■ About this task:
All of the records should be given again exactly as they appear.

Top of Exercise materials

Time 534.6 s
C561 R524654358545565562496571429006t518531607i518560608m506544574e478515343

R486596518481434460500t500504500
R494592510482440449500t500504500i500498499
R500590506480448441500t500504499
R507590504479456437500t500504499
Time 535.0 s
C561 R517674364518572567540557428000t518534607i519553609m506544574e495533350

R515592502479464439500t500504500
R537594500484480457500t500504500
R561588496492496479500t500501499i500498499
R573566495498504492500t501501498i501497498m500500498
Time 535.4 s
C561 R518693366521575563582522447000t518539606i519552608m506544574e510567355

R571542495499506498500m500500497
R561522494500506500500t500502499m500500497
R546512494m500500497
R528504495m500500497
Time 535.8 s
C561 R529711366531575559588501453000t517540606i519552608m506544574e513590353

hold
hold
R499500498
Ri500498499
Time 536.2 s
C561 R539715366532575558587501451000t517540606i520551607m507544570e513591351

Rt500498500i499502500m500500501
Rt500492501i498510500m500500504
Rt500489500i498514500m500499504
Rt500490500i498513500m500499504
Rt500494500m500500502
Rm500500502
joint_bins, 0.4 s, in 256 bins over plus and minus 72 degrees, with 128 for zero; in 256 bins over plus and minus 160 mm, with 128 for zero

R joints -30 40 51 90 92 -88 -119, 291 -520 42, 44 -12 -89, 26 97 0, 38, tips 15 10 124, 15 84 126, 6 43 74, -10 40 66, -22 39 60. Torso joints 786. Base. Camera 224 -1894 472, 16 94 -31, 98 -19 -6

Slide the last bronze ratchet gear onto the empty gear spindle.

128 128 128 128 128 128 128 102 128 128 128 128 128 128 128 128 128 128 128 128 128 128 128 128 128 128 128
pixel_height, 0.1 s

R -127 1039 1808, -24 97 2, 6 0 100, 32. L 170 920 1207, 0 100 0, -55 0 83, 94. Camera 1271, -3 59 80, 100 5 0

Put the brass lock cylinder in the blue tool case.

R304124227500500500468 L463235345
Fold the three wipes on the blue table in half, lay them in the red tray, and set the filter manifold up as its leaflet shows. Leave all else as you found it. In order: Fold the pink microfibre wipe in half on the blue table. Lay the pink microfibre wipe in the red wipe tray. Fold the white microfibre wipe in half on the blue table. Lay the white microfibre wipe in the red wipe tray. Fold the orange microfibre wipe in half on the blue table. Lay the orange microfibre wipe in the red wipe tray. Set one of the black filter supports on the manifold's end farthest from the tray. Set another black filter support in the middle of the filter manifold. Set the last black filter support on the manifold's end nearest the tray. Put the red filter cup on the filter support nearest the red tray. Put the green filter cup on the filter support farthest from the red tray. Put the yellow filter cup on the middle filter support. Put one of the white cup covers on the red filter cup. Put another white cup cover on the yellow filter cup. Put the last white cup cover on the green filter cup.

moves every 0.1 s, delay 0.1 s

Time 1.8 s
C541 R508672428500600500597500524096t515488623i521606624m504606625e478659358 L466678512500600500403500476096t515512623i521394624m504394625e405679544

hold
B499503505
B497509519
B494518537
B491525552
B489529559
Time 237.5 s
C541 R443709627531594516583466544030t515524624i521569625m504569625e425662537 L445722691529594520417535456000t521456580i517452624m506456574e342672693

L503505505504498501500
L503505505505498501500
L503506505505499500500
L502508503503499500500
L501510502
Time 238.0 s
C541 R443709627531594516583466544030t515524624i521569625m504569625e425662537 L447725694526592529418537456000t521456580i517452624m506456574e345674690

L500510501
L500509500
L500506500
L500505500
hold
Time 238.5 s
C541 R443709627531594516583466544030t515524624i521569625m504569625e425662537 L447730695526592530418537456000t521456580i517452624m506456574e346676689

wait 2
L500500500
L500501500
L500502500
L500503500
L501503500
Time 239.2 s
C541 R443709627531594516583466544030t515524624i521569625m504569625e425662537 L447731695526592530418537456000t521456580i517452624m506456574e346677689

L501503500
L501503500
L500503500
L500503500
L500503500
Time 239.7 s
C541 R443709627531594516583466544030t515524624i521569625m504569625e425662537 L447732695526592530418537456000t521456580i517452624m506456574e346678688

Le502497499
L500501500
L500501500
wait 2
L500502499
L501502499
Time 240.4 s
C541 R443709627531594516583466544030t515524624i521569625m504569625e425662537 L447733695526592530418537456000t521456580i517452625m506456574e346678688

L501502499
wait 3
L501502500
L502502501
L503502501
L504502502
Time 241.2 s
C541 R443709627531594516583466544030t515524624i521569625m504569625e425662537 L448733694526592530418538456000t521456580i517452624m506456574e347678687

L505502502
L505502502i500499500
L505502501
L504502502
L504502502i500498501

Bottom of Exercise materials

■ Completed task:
Time 534.6 s
C561 R524654358545565562496571429006t518531607i518560608m506544574e478515343

R486596518481434460500t500504500
R494592510482440449500t500504500i500498499
R500590506480448441500t500504499
R507590504479456437500t500504499
Time 535.0 s
C561 R517674364518572567540557428000t518534607i519553609m506544574e495533350

R515592502479464439500t500504500
R537594500484480457500t500504500
R561588496492496479500t500501499i500498499
R573566495498504492500t501501498i501497498m500500498
Time 535.4 s
C561 R518693366521575563582522447000t518539606i519552608m506544574e510567355

R571542495499506498500m500500497
R561522494500506500500t500502499m500500497
R546512494m500500497
R528504495m500500497
Time 535.8 s
C561 R529711366531575559588501453000t517540606i519552608m506544574e513590353

hold
hold
R499500498
Ri500498499
Time 536.2 s
C561 R539715366532575558587501451000t517540606i520551607m507544570e513591351

Rt500498500i499502500m500500501
Rt500492501i498510500m500500504
Rt500489500i498514500m500499504
Rt500490500i498513500m500499504
Rt500494500m500500502
Rm500500502
joint_bins, 0.4 s, in 256 bins over plus and minus 72 degrees, with 128 for zero; in 256 bins over plus and minus 160 mm, with 128 for zero

R joints -30 40 51 90 92 -88 -119, 291 -520 42, 44 -12 -89, 26 97 0, 38, tips 15 10 124, 15 84 126, 6 43 74, -10 40 66, -22 39 60. Torso joints 786. Base. Camera 224 -1894 472, 16 94 -31, 98 -19 -6

Slide the last bronze ratchet gear onto the empty gear spindle.

128 128 128 128 128 128 128 102 128 128 128 128 128 128 128 128 128 128 128 128 128 128 128 128 128 128 128
pixel_height, 0.1 s

R -127 1039 1808, -24 97 2, 6 0 100, 32. L 170 920 1207, 0 100 0, -55 0 83, 94. Camera 1271, -3 59 80, 100 5 0

Put the brass lock cylinder in the blue tool case.

R304124227500500500468 L463235345
Fold the three wipes on the blue table in half, lay them in the red tray, and set the filter manifold up as its leaflet shows. Leave all else as you found it. In order: Fold the pink microfibre wipe in half on the blue table. Lay the pink microfibre wipe in the red wipe tray. Fold the white microfibre wipe in half on the blue table. Lay the white microfibre wipe in the red wipe tray. Fold the orange microfibre wipe in half on the blue table. Lay the orange microfibre wipe in the red wipe tray. Set one of the black filter supports on the manifold's end farthest from the tray. Set another black filter support in the middle of the filter manifold. Set the last black filter support on the manifold's end nearest the tray. Put the red filter cup on the filter support nearest the red tray. Put the green filter cup on the filter support farthest from the red tray. Put the yellow filter cup on the middle filter support. Put one of the white cup covers on the red filter cup. Put another white cup cover on the yellow filter cup. Put the last white cup cover on the green filter cup.

moves every 0.1 s, delay 0.1 s

Time 1.8 s
C541 R508672428500600500597500524096t515488623i521606624m504606625e478659358 L466678512500600500403500476096t515512623i521394624m504394625e405679544

hold
B499503505
B497509519
B494518537
B491525552
B489529559
Time 237.5 s
C541 R443709627531594516583466544030t515524624i521569625m504569625e425662537 L445722691529594520417535456000t521456580i517452624m506456574e342672693

L503505505504498501500
L503505505505498501500
L503506505505499500500
L502508503503499500500
L501510502
Time 238.0 s
C541 R443709627531594516583466544030t515524624i521569625m504569625e425662537 L447725694526592529418537456000t521456580i517452624m506456574e345674690

L500510501
L500509500
L500506500
L500505500
hold
Time 238.5 s
C541 R443709627531594516583466544030t515524624i521569625m504569625e425662537 L447730695526592530418537456000t521456580i517452624m506456574e346676689

wait 2
L500500500
L500501500
L500502500
L500503500
L501503500
Time 239.2 s
C541 R443709627531594516583466544030t515524624i521569625m504569625e425662537 L447731695526592530418537456000t521456580i517452624m506456574e346677689

L501503500
L501503500
L500503500
L500503500
L500503500
Time 239.7 s
C541 R443709627531594516583466544030t515524624i521569625m504569625e425662537 L447732695526592530418537456000t521456580i517452624m506456574e346678688

Le502497499
L500501500
L500501500
wait 2
L500502499
L501502499
Time 240.4 s
C541 R443709627531594516583466544030t515524624i521569625m504569625e425662537 L447733695526592530418537456000t521456580i517452625m506456574e346678688

L501502499
wait 3
L501502500
L502502501
L503502501
L504502502
Time 241.2 s
C541 R443709627531594516583466544030t515524624i521569625m504569625e425662537 L448733694526592530418538456000t521456580i517452624m506456574e347678687

L505502502
L505502502i500499500
L505502501
L504502502
L504502502i500498501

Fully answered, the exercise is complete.